SamWot edited the summary of this revision. (Show Details)Feb 16 2017, 4:15 AM
arsenm added inline comments.Feb 16 2017, 10:26 AM
lib/Target/AMDGPU/AMDGPUTargetMachine.cpp
673–676

This seems late to me, and also introduces a 3rd run of DeadMachineInstructionElim. I would expect to run this right after SIFoldOperands. You have code dealing with VOPC/vcc required uses, but that is of limited help right after the pre-RA run. I consider it a bug that we see any of those at all at this point.

lib/Target/AMDGPU/SIPeepholeSDWA.cpp
24

Should be included last.

60

Should not need shared_ptr, unique_ptr is enough. The struct is also small enough to store values of

138

usual style is static functions without anon namespace

164

Single quotes

171

ditto

175

This function shouldn't be necessary. I think all you want to do is check the blocks have the same parent? You shouldn't be seeing situations where you're seeing instructions from multiple functions

206

I think this should be removed. There should be no cases where MRI is unavailable, so the null checks here and on its callers are unnecessary. It would be better to just pass around the one MRI reference

222

I think this is too aggressive. I would expect to restrict the number of uses to fold. In a typical case if the shift has more than one use, you are increasing code size. I would also expect a legality check here, because if there is an unfoldable user, there's no point in folding any of them.

236

I think you're going through too much trouble to loop over explicit_uses and then figuring out the operand index. In similar places we just directly query src0/src1

306–308

You could create a new virtual register and replace all uses with. If you are going through the trouble of deleting the leftover instructions yourself there's no need to run dead mi elimination again

313–315

This reasoning seems backwards to me. If you run before SIShrinkInstructions you shouldn't need to worry about the e32 case (which is part of why we try to keep things in VOP3 form until necessary)

331–334

You don't need to check this. The instruction is broken and will fail the verifier

343

For a next round patch I would expect and x, bitmask to select the low half

346–348

Ditto

370

I would expect to consolidate this with convertToSDWA and return false if it can't be converted

408–411

I think these asserts are overly aggressive

452

This should be a const reference. shared_ptr is pretty expensive

456–457

Single dbg statement, and also should be wrapped in DEBUG()

467

This check is unnecessary?

477

This doesn't seem like a problem to me. I would expect combinable patterns to be sunk down earlier

480

A better name for this might be collectSDWABitExtracts? I also think you should try folding the sources into the uses in the same loop. Once you see one of these defs, it's use is going to be later, so you don't need to collect every possible use in the block ahead of time.

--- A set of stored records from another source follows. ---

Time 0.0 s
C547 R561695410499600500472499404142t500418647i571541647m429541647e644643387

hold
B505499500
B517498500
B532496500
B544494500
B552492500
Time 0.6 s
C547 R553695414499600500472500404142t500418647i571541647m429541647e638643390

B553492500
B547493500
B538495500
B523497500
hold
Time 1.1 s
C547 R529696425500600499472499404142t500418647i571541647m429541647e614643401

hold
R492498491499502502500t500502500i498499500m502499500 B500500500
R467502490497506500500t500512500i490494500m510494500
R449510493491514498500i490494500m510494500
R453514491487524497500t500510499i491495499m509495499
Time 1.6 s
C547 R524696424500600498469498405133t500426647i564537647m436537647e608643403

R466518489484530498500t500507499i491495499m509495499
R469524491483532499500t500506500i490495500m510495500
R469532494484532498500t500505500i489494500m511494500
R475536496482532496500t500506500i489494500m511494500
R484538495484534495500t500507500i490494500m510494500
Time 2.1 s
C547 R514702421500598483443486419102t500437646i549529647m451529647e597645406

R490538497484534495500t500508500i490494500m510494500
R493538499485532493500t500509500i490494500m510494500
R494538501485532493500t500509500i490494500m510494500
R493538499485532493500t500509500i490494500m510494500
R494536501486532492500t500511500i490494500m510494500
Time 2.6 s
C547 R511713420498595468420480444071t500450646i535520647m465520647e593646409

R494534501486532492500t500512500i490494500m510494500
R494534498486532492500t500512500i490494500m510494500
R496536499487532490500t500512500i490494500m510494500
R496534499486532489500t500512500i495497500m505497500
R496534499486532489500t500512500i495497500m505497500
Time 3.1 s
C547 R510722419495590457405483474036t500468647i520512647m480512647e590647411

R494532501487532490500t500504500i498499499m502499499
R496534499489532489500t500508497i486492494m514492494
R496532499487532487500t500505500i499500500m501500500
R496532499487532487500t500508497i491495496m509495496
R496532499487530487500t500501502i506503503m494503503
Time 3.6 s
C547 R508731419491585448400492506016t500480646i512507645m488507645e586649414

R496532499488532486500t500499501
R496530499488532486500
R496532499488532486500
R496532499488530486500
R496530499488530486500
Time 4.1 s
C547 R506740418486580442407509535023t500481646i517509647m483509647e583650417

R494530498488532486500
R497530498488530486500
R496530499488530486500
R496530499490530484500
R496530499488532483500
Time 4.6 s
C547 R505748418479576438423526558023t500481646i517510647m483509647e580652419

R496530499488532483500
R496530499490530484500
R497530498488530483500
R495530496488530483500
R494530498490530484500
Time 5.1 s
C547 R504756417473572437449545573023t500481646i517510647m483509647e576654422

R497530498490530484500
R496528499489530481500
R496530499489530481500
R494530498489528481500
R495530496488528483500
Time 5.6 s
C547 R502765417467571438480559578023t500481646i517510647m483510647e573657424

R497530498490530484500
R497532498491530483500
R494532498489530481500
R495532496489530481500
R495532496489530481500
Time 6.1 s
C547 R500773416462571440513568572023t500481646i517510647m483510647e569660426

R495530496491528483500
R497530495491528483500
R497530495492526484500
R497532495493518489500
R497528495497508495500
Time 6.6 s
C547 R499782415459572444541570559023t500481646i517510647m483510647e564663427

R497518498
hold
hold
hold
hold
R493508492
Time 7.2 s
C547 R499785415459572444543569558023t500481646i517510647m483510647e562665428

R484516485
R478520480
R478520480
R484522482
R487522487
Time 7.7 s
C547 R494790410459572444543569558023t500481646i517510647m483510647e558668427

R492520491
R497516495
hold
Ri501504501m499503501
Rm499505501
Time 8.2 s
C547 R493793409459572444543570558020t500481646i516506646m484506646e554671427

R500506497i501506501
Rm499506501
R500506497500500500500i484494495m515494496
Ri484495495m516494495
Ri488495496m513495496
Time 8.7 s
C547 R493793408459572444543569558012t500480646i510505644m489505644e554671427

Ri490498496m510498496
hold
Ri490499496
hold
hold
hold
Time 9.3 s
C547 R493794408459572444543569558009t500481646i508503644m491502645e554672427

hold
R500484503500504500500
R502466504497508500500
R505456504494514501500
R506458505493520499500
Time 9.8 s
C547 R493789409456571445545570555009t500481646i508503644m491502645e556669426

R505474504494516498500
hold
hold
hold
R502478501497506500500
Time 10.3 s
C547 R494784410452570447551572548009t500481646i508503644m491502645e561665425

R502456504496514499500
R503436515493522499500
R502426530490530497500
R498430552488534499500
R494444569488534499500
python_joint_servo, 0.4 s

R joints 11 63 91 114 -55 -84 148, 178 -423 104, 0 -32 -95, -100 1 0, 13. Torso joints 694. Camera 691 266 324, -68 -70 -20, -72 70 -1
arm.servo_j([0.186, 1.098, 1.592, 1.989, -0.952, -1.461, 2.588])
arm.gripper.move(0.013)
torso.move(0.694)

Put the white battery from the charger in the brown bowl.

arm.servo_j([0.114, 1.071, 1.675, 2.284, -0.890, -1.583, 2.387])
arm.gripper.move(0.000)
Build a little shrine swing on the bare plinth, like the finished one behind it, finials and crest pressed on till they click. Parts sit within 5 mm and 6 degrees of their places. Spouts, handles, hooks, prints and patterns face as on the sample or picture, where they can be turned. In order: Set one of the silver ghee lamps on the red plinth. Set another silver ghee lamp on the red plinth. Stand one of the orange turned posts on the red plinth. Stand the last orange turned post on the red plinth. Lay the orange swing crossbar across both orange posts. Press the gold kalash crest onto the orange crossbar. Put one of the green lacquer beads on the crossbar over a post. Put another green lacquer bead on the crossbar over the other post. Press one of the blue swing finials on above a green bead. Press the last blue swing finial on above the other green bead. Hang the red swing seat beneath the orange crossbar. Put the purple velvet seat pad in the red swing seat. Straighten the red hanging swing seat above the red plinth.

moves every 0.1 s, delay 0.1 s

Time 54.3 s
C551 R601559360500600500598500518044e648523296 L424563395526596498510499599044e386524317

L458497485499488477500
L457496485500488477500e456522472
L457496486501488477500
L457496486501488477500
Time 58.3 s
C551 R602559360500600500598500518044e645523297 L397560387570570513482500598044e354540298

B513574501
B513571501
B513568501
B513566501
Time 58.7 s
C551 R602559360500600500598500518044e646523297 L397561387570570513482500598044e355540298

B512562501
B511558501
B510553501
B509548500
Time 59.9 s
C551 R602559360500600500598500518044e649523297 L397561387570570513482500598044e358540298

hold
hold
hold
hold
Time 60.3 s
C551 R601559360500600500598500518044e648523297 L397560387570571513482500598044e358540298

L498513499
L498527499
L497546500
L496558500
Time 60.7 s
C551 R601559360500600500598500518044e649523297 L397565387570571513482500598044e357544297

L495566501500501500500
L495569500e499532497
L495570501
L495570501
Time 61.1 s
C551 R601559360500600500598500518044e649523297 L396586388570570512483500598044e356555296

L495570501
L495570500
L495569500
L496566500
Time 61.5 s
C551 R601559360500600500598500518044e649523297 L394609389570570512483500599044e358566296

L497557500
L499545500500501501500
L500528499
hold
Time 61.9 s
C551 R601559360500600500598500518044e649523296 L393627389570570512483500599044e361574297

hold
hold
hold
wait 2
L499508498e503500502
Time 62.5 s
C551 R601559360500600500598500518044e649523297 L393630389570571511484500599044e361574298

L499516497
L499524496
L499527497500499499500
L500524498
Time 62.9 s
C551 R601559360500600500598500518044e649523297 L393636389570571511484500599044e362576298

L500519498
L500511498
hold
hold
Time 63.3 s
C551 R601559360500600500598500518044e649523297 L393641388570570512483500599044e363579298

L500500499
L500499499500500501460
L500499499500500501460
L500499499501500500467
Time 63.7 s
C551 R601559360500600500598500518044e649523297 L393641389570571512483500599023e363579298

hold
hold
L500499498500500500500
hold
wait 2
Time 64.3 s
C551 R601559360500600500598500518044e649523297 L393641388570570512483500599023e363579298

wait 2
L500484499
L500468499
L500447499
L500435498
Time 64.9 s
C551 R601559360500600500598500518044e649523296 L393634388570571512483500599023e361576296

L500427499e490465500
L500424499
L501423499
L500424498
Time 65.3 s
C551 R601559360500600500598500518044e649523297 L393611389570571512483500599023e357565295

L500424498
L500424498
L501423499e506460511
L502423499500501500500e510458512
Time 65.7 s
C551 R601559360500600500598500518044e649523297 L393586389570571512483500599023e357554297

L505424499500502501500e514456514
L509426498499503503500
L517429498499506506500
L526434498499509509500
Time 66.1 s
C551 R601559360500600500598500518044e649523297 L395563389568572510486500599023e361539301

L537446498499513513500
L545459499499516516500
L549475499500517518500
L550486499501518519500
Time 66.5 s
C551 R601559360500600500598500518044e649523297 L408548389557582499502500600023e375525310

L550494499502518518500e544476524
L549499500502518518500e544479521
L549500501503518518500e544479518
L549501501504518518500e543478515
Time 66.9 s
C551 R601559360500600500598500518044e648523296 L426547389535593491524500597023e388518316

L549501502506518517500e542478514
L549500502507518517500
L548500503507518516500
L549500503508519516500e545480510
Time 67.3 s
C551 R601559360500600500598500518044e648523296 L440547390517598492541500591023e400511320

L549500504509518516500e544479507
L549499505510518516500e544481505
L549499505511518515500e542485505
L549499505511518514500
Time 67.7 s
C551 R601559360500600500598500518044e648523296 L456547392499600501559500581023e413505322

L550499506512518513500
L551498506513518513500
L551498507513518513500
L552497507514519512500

You could also look at the sources for SDWA convertible instructions instead of looking at this from the other direction.

test/CodeGen/AMDGPU/sdwa-peephole.ll
2

You can replace func with GCN. This will never be shared with r600

60

The naming convention in other tests is to include the operation in the name, in this case mul, and then suffix with the llvm type, _v2i16

67

This needs a lot more tests. I would like to see a range of tests using half as well. These tests are not also stressing some of the illegal cases you check for, like SGPR operands. There should also be multiple uses tests, with some foldable and unfoldable uses.

There's also a lot of code for checking parent blocks, but these tests all only have one block.

rampitec added inline comments.Feb 16 2017, 10:29 AM
lib/Target/AMDGPU/AMDGPUTargetMachine.cpp
99

Are there plans to enable it?

lib/Target/AMDGPU/SIPeepholeSDWA.cpp
24

It should come after llvm's includes.

180

Looks like you only need FirstBB == SecondBB.

206

Isn't MRI just always available? It is just getParentInst()->getParent()->getRegInfo(). No checks really needed. Most likely this function is not needed too.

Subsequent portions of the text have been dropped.